The fix: stop using -S
The robust, version-independent approach is to let openssl manage the salt itself. Encrypt without -S, so the salt and header are embedded in the output:
echo "my-secret" | openssl enc -aes256 -a -A -k "$PASSPHRASE"
and decrypt without -S, reading the salt back from that embedded header:
pass=$(echo "$ENCRYPTED" | openssl enc -aes256 -d -a -A -k "$6")
The separate salt parameter is now unnecessary — you can drop it entirely. Because the salt travels inside the ciphertext, this behaves the same on every LibreSSL version you’ll meet in the field. Re-encrypt your secrets once in this format, update the script and the policy’s parameters, and upgrade-day breakage goes away for good.

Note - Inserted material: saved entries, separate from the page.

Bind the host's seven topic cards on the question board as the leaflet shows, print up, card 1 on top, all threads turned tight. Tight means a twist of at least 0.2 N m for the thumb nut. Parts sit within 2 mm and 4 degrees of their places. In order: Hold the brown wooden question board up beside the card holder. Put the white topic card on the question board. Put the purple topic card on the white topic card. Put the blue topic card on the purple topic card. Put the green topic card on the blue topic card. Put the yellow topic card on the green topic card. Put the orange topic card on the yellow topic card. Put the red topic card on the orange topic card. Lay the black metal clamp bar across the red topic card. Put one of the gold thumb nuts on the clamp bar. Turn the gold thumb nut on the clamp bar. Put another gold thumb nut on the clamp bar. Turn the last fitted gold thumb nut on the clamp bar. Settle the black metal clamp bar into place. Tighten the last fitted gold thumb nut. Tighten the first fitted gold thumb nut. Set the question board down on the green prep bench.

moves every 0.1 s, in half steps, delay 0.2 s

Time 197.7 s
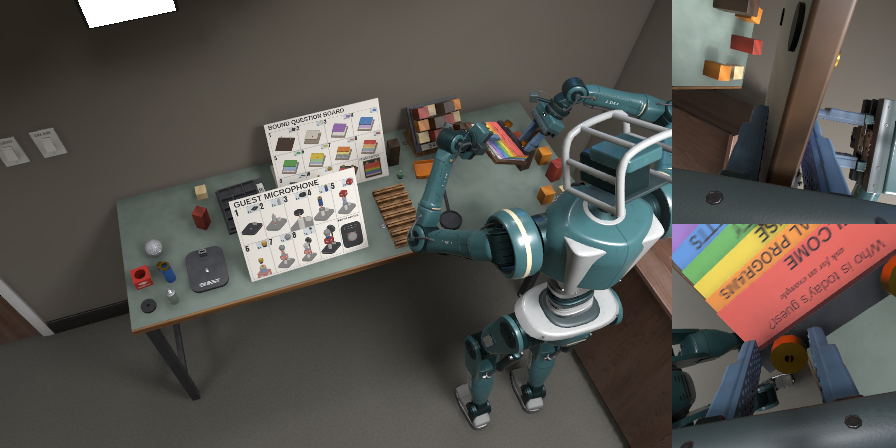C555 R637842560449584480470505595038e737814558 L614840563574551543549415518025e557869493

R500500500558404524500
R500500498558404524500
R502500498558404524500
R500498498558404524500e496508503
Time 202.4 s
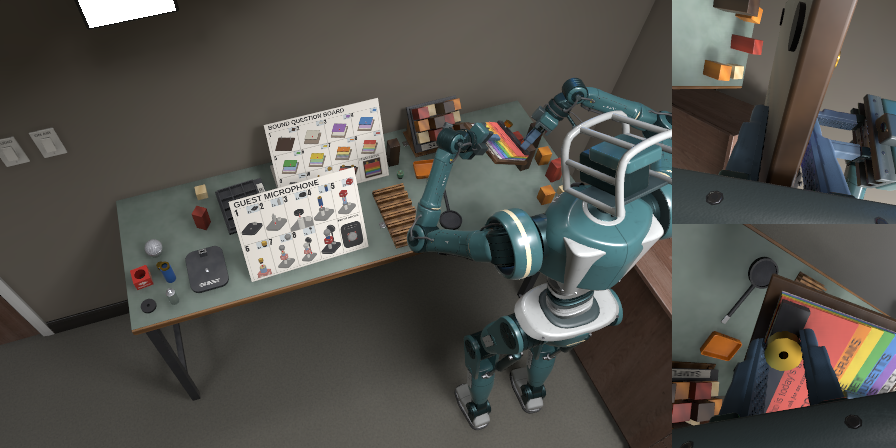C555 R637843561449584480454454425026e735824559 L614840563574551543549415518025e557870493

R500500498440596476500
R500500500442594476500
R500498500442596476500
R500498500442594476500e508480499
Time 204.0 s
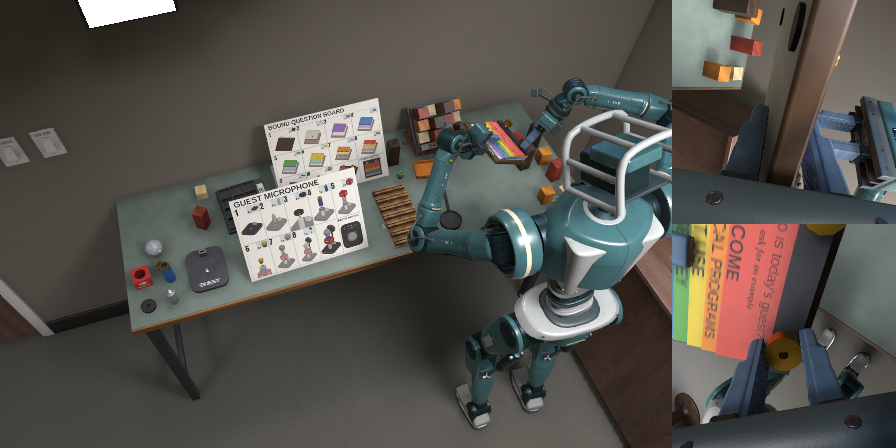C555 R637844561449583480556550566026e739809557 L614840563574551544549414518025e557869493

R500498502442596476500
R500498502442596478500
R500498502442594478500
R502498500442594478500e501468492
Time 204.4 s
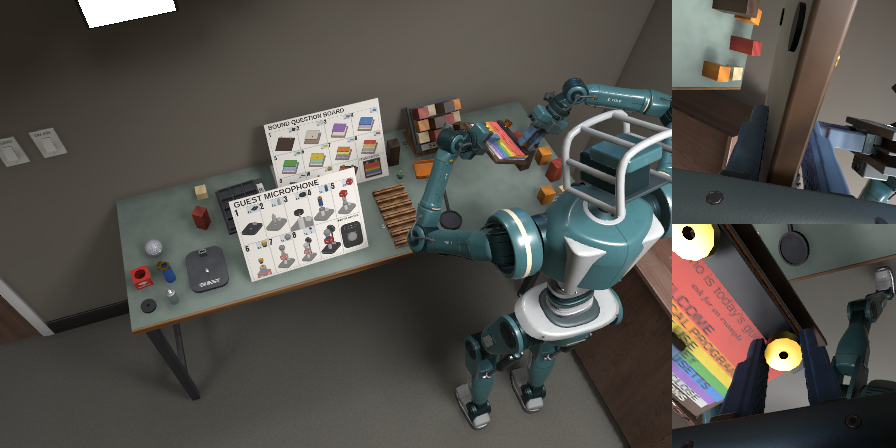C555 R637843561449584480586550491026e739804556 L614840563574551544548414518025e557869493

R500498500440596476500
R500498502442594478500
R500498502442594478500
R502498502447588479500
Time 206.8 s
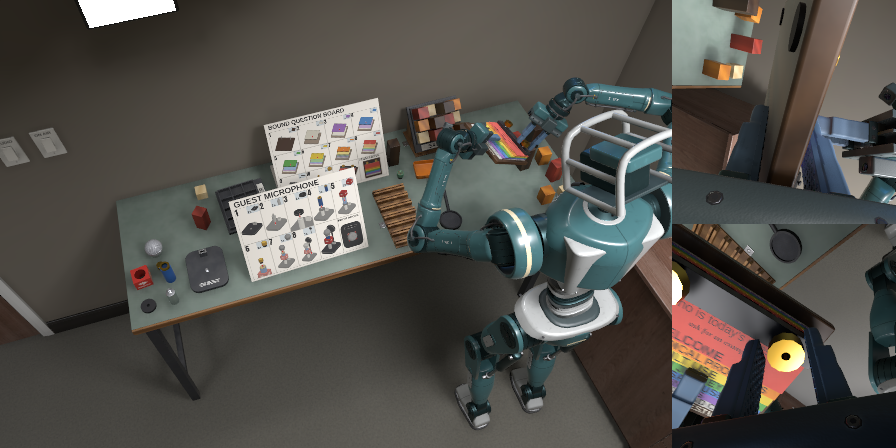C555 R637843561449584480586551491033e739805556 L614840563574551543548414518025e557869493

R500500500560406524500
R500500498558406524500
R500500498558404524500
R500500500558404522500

If you can’t re-encrypt right now
Maybe that blob is wired into a dozen policies and you just need today’s run to work. As long as you still have the salt and passphrase, you can rebuild the header openssl is looking for and decrypt the old blob as-is:
{ printf 'Salted__'; printf '%s' "$SALT" | xxd -r -p; \
echo "$ENCRYPTED" | openssl base64 -d -A; } \
| openssl enc -aes256 -d -k "$PASSPHRASE"

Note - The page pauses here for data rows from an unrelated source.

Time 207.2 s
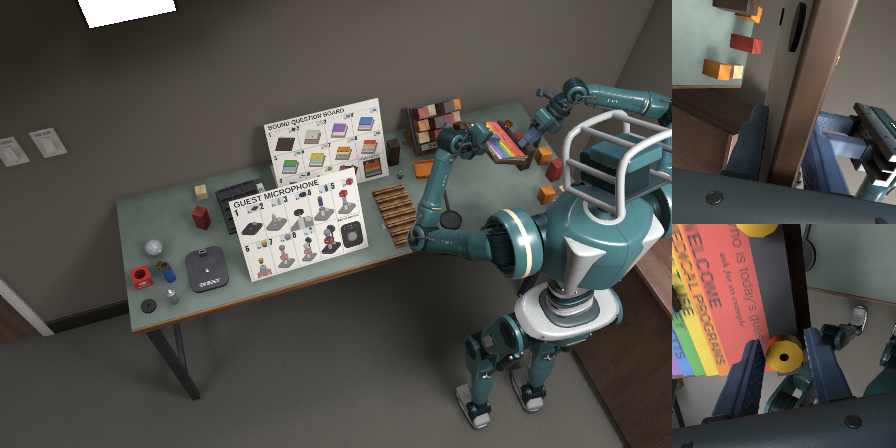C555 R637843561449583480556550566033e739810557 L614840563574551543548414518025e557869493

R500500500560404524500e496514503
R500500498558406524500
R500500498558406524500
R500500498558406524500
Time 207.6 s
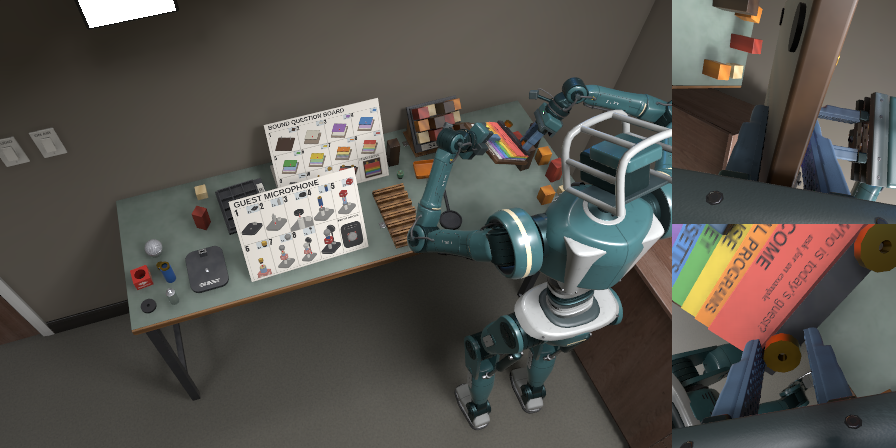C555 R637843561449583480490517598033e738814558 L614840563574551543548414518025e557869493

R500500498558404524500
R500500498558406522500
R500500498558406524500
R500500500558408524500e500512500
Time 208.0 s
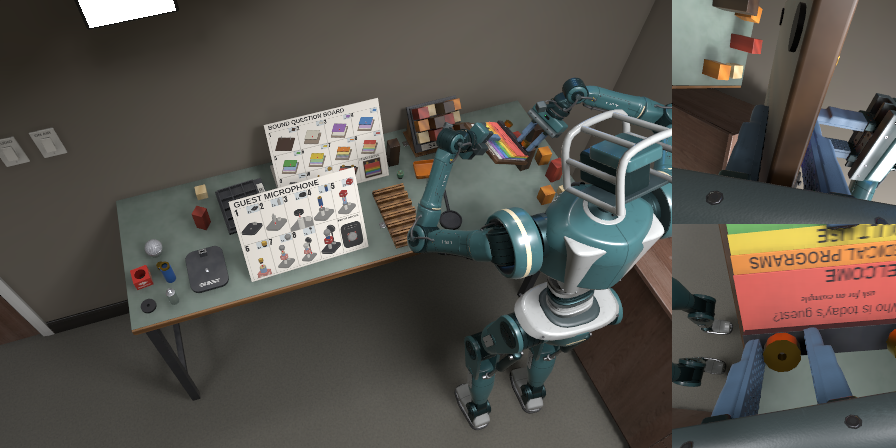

That prepends Salted__ plus the 8-byte salt to the header-less ciphertext — exactly what modern LibreSSL wants. Treat it as a bridge, then migrate to the no--S format when you have a moment.
Takeaway
bad magic number from openssl enc almost always means the ciphertext header doesn’t match what your current openssl expects — usually because it was encrypted on a different version. In Jamf land, the fix is to stop pinning the salt with -S and let openssl embed it. Encrypt once in the portable format, and your encrypted parameters stop being a macOS-upgrade landmine.